The ABC's 7.30 Report covered the story about prior Hillgrove spills, their impact and the Wild Cattle Creek plans in October.

ABC Mid North Coast News 29 November 2011:

There has been another heavy metal spill into the Macleay River from a gold and antimony mine in the upper catchment.
Heavy rain over the weekend caused an overflow from a stormwater dam at the Hillgrove mine near Armidale.
The Kempsey council's infrastructure manager, Robert Scott, says the contamination sounds worse than it actually is.
He says the rain caused the spill but it also helped dilute it.
"At the moment the dams in the Hillgrove mine, because they've received around about 290mm of rainfall for the month of November alone, are full, they are discharging," he said.
"We are seeing a massive dilution factor as a result of the overall flow that's coming off the New England Tablelands at the moment, which has resulted in relatively low levels of discharge directly from the mine."
However, conservationists are worried about the latest spill into the Upper Macleay.
Coffs Harbour Greens' councillor Mark Graham says the spill in the region's drinking water catchment should be grounds for concern.
"I think that all the evidence is that the river is contaminated by mining practices and it's not just the historic mining practices," he said.
"The owners of the Hillgrove mine, Straits Mining, were recently fined $50,000 in the Land and Environment Court for ongoing contamination to the headwaters of the Macleay.
"These mines are creating ongoing contamination for the catchment.

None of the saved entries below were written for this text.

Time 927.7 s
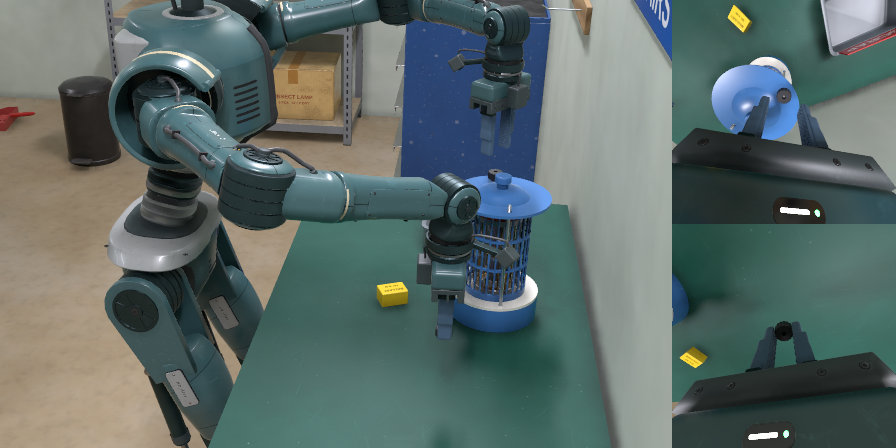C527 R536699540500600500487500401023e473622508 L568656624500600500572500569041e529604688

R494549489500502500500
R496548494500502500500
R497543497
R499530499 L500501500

North Coast Voices 30 November 2011:

No Antimony Mine on the Dorrigo Plateau - get your bumper stickers now

The bumper stickers are available from Kombu Wholefoods in Bellingen, The Happy Frog in Coffs Harbour, The Clarence Environment Centre in South Grafton, Sawtell Paradise Fruit, The Sawtell Newsagency, Hickory Wholefoods in Dorrigo, Dorrigo Environment Watch Inc., Antimony Action and local NSW Greens groups.
Further information about the proposed reopening of the mine and about the dangers of antimony mining in high rainfall areas is available at  

North Coast Voices 17 November 2011:

Just to remind our elected representatives in all three tiers of government that mercury and arsenic have consequences, here is a media report from New Zealand this month as one small community struggles with the reality of soil contamination from arsenic laden mine tailings dumped during the last century:
The Ministry of Health advises Moanataiari residents to:
- Take care with personal hygiene (i.e. hand washing after handling soil);
- Make sure children don't eat or play in soil;
- Remove footwear before going indoors to avoid carrying soil dust indoors - particularly for households with very young children;
- Cover soil (e.g. grassing, paving, gravel) to reduce dust and direct access by young children;
- Not to eat home grown fruit and vegetables, especially young children, until further quantification of the contamination is available and the risk can be assessed, unless it is known that the garden soil is clean fill. If you choose to eat home grown fruit and vegetables, then thoroughly wash produce that may be contaminated with soil, and peel the skin off root vegetables;
- Don't be concerned about the drinking water supply, it is separate (and safe);
- As always, if unwell for any reason, see your doctor.